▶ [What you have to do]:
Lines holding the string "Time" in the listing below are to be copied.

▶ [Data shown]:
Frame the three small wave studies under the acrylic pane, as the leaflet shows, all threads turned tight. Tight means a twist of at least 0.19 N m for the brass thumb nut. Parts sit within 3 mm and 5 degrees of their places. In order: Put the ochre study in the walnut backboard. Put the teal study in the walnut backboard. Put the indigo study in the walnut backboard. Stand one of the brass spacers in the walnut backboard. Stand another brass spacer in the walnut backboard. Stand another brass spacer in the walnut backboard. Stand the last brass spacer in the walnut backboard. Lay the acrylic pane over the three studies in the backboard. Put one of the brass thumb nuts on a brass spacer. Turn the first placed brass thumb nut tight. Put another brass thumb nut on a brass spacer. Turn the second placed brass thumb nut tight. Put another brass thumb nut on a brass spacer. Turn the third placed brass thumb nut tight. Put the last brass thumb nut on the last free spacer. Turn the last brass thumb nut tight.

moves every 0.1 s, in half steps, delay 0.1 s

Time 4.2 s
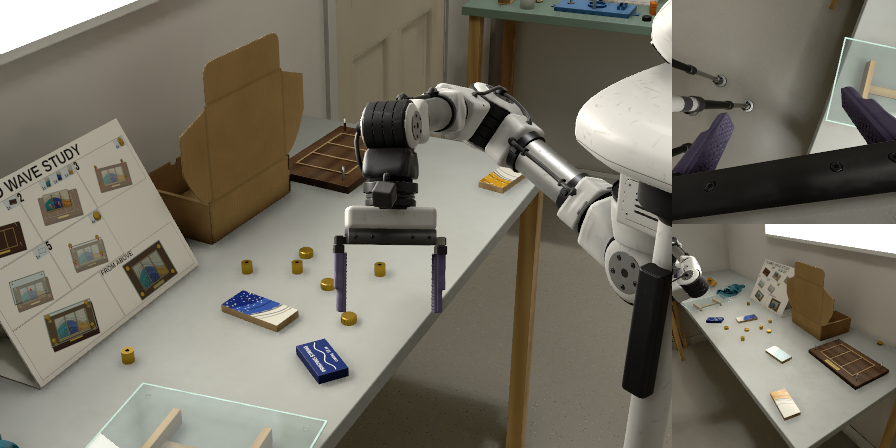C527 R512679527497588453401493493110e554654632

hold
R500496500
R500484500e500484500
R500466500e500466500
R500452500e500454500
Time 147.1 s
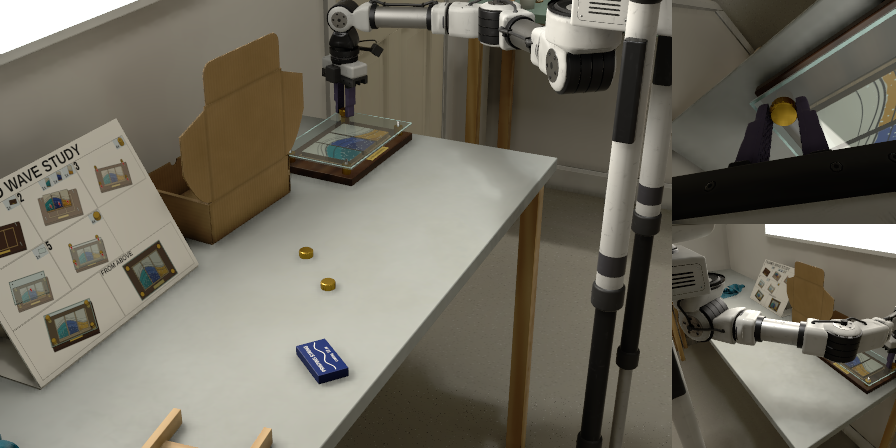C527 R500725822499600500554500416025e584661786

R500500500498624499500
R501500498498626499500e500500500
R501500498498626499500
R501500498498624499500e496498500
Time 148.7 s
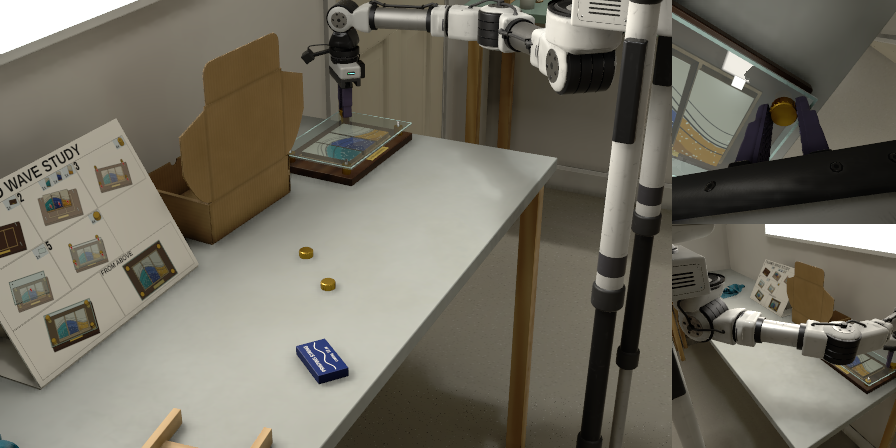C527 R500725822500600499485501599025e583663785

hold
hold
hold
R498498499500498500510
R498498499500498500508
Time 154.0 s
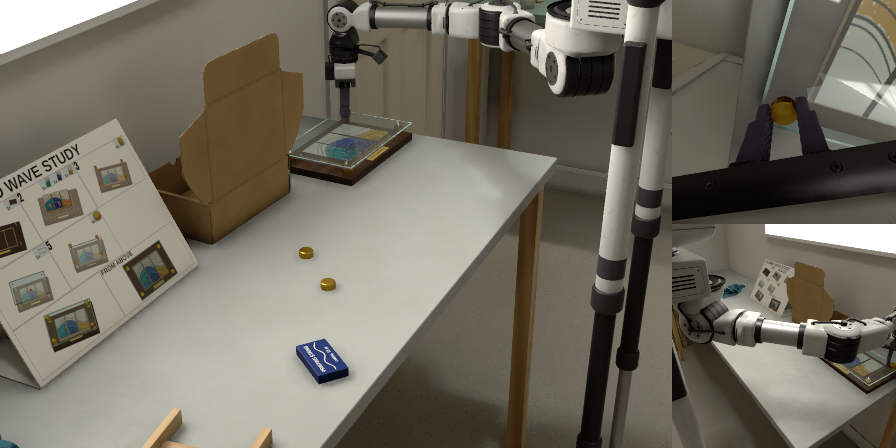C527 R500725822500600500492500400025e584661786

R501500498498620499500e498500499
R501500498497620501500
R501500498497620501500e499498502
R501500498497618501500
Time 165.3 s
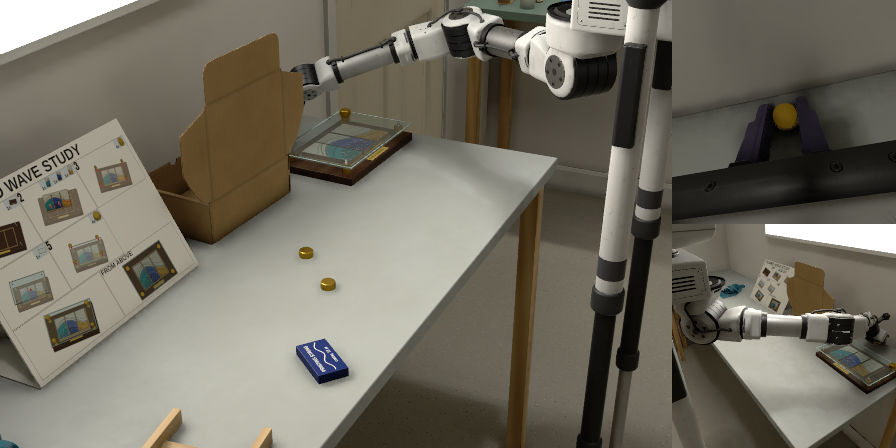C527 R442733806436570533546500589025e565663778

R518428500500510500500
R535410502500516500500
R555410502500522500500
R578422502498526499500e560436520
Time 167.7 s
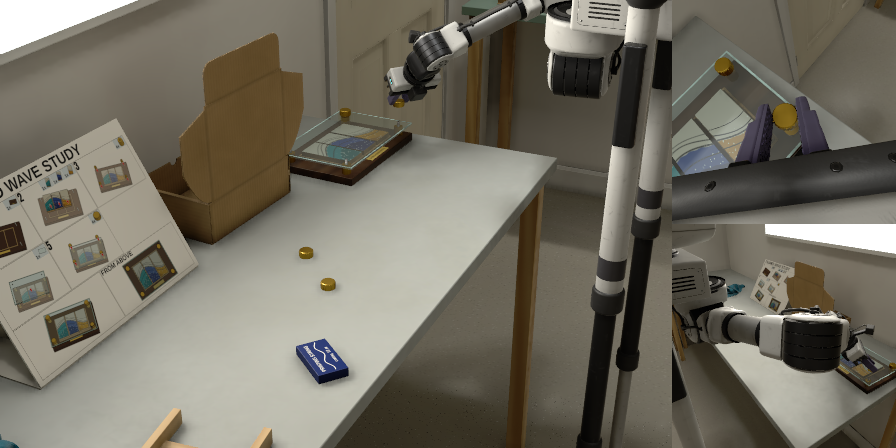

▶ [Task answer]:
Time 4.2 s
Time 147.1 s
Time 148.7 s
Time 154.0 s
Time 165.3 s
Time 167.7 s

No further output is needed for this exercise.